There may be different underlying mechanisms for the various tactile perceptions. For example, some healers reported feeling the client’s symptoms in their own body (2.45/2.64). This type of experience has been reported in healer anecdotes and in qualitative studies (e.g., Cuddon, 1970; Cooperstein, 1992). “Frequently I myself feel pain in the same place as the patient I am treating, although to a lesser degree” (Cuddon, 1970). A possible mechanism for this experience may be electromagnetic induction (Slater, 2014) with the biofield of the client electromagnetically inducing changes in the biofield of the healer.
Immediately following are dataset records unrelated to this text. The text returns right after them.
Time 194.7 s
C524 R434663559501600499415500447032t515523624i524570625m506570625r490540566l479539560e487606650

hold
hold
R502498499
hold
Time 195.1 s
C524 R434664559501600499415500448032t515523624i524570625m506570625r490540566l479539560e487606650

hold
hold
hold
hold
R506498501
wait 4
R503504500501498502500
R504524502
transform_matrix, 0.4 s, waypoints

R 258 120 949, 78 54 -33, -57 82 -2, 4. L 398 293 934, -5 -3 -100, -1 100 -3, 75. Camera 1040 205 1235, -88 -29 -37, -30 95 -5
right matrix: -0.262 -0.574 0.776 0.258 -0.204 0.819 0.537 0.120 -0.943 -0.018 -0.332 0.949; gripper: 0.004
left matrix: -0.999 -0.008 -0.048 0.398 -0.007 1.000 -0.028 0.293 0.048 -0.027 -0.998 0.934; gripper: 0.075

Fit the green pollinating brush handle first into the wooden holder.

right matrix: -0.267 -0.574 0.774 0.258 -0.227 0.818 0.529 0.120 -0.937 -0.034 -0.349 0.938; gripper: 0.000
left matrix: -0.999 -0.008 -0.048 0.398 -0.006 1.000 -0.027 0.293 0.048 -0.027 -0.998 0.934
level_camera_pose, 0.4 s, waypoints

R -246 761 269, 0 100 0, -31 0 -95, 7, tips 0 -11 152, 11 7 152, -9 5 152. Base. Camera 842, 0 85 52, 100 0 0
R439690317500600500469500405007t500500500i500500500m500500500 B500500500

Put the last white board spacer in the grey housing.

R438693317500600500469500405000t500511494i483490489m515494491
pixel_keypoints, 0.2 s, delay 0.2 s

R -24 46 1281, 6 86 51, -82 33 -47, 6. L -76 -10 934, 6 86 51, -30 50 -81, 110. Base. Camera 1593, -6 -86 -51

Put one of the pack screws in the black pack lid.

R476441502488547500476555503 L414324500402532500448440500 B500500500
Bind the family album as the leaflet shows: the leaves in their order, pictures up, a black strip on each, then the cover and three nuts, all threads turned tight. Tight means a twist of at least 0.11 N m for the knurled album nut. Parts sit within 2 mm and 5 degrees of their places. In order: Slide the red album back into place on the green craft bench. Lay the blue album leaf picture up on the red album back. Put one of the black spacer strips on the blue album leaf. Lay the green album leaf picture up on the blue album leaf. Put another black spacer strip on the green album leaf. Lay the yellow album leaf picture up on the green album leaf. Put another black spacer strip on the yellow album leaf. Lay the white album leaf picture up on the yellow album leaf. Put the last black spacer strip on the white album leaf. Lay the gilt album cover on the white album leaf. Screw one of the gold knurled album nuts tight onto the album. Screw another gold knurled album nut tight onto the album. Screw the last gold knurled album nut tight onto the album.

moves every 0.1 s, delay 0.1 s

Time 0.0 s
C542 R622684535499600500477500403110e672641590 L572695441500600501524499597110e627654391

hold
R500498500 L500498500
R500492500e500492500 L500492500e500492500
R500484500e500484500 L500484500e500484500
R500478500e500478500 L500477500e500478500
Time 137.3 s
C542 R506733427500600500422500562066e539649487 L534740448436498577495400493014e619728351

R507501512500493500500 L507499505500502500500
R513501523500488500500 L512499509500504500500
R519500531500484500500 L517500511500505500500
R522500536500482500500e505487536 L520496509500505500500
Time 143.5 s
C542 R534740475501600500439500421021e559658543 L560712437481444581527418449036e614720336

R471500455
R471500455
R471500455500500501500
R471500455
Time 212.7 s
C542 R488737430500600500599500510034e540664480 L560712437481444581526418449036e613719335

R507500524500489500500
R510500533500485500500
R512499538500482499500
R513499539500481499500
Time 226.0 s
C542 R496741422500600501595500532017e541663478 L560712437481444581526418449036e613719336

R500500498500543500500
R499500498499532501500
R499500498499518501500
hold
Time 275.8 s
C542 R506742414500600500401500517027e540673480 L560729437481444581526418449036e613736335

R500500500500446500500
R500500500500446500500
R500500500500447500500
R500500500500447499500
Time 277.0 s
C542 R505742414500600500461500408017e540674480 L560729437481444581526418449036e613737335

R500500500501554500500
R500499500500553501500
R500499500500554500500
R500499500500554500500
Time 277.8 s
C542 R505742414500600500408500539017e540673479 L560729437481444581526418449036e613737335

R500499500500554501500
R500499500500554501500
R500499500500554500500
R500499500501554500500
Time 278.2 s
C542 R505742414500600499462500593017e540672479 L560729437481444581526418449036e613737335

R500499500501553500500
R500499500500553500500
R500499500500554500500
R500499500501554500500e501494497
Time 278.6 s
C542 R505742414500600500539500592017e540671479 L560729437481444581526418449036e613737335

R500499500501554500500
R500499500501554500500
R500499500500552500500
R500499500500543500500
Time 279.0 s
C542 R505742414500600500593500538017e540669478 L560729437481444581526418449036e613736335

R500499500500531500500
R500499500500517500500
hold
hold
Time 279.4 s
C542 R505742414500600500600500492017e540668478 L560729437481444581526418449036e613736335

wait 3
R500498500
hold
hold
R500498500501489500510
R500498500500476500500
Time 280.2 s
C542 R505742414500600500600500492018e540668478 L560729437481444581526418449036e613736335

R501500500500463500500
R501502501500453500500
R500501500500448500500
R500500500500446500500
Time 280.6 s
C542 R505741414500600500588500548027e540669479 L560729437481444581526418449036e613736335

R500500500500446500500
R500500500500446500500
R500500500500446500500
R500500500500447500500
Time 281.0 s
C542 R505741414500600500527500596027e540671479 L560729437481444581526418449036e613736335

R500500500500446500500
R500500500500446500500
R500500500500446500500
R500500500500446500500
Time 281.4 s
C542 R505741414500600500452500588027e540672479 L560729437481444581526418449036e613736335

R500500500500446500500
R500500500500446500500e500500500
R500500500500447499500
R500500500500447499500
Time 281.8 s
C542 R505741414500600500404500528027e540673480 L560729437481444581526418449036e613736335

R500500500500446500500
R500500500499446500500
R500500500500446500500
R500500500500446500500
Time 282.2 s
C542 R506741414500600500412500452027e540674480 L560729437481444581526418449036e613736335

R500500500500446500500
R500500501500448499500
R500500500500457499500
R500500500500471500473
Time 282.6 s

As one healer notes, you can, “use your [whole] body as a sensing mechanism” (Cooperstein, 1992).
A different tactile mechanism may be involved in healer perception of “effervescence” or “bubbles” while moving their hands through the client’s biofield; these sensations have not been reported in previous studies (Moga, 2017). The effervescence/bubbles may correspond to the “bright balls of plasma”, or small bursts of light, observed by clairvoyants along the edges of the body (Murphy, 1992). Healer touch sensations of effervescence may be a surface phenomenon with localized detection through nerve receptors in the healer’s hands. Opsins, light-activated receptors that mediate photoreception, have recently been detected in human skin (Haltaufderhyde et al., 2015), posing the possibility that healers may be able to detect, at a subconscious level, biophoton emission from a client’s body.
Healer touch sensations may provide important clues as to the composition of the human biofield and its emissions. Unlike visual and auditory signals, the touch signal is not a well-defined quantity, with much still to be learned about tactile perception (Dargahi and Najarian, 2004). An active area of research is the development of synthetic tactile sensors based on piezoelectric composites, with the goal of using such sensors in robotics and medical applications (Saccomandi et al., 2014). By mimicking healer touch sensations, such sensors could be used to detect aspects of the biofield, such as pressure vibrations and ‘heaviness’, as currently sensed by healers. In other words, the new synthetic sensors may be able to detect the human biofield, and provide a new measuring instrument for energy healing.